A spokesperson for Hernandez did not immediately respond to a request for comment. 

But that component was struck from the motion by the time Wednesday’s debate got underway.

“This is a very narrowly tailored policy seeking to help the people who have had economic hardship or lost their jobs due to the fires — that’s it,” Soto-Martínez said in hopes of regaining support.

Still, council members questioned the goals of the amended motion.

Some 992 multifamily units were damaged or destroyed in the Palisades fire, 76 percent of which were subject to the Rent Stabilization Ordinance, according to the city’s latest tally. But the financial toll on displaced households is harder to measure, since housing officials don’t actually know their whereabouts, according to Anna Ortega, the city’s rent stabilization director.

“The people economically impacted could live anywhere in the city,” Ortega said in testimony during Wednesday’s council meeting.

The eviction protections would potentially apply to all of them and more — so long as they “attest to having experienced economic or medical hardship related to the January 2025 fires,” according to the motion.

Landlords who gave public comment said the proposals would “break their backs” and even trigger PTSD from the city’s pandemic housing policies.

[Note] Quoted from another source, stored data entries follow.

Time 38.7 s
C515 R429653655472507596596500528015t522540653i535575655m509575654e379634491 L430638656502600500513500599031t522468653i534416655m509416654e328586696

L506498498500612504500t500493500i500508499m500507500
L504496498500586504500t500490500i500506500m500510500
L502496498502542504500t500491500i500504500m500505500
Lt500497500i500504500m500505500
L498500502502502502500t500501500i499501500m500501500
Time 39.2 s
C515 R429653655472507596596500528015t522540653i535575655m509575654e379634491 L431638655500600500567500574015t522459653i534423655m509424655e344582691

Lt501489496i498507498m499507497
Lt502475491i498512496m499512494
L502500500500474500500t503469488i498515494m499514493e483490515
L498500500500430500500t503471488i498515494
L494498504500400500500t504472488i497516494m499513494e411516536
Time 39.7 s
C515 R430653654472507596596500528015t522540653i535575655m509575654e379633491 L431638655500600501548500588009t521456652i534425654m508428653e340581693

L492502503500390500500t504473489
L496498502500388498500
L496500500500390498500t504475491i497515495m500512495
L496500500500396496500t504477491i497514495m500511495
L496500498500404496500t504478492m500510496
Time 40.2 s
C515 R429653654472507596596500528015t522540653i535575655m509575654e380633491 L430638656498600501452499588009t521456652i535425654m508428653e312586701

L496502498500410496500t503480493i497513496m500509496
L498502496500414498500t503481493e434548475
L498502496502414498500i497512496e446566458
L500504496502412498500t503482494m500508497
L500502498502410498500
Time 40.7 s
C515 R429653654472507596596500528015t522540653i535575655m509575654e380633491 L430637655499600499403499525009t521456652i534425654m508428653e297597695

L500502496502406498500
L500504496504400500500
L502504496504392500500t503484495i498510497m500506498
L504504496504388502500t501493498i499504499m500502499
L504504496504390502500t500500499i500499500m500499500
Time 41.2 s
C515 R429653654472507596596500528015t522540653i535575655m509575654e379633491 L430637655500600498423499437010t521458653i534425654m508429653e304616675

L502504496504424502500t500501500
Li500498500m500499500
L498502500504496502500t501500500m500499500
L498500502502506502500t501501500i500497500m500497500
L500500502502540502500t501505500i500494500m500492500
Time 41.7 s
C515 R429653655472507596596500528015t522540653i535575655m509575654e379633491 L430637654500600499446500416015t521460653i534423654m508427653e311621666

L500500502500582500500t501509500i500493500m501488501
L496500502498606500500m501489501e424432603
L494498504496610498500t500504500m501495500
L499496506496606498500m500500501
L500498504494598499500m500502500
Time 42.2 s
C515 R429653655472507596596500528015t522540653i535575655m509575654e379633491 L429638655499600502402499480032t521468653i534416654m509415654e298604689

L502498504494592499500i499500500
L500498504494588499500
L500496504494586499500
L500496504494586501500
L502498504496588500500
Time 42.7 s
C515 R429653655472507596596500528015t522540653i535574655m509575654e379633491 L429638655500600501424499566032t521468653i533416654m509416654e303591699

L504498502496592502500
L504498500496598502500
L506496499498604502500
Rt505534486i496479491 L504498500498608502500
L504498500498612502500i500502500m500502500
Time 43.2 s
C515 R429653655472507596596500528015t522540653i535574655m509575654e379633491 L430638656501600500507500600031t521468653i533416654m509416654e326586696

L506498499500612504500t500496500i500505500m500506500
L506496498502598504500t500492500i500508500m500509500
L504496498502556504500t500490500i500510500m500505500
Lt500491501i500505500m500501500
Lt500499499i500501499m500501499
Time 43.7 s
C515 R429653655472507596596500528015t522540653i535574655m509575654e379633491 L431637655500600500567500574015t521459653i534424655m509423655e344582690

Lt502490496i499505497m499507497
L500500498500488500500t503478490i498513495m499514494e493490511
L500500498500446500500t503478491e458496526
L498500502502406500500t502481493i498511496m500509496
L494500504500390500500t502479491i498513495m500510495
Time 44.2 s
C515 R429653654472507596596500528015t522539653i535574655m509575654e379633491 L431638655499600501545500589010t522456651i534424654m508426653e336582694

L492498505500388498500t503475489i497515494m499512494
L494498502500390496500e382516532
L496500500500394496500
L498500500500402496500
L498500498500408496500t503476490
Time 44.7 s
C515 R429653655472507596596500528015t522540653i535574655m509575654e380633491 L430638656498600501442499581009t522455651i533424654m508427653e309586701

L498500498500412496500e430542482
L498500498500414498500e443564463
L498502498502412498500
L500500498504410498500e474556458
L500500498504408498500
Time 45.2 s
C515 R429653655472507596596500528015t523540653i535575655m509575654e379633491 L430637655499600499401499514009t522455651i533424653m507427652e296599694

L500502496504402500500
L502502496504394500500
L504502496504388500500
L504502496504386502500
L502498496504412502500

“The policies during COVID had consequences that harmed developers,” testified Mark Landeros, senior revenue manager at Geoffrey Palmer’s GHP Management. “We’re not asking for special treatment. We’re asking for fairness, accountability and recognition that housing providers are vital partners in addressing the city’s challenges.”

In fact, GHP sued Los Angeles for violating the Fifth Amendment’s “takings” clause when the city previously enacted an eviction moratorium during the pandemic. It was one of numerous cases that cropped up at the time challenging moratoria in other cities around the country.

A federal judge tossed GHP’s case in 2022, but Palmer isn’t throwing in the towel just yet. The company took its case to the U.S. Supreme Court in October. The court must now decide whether to take it up.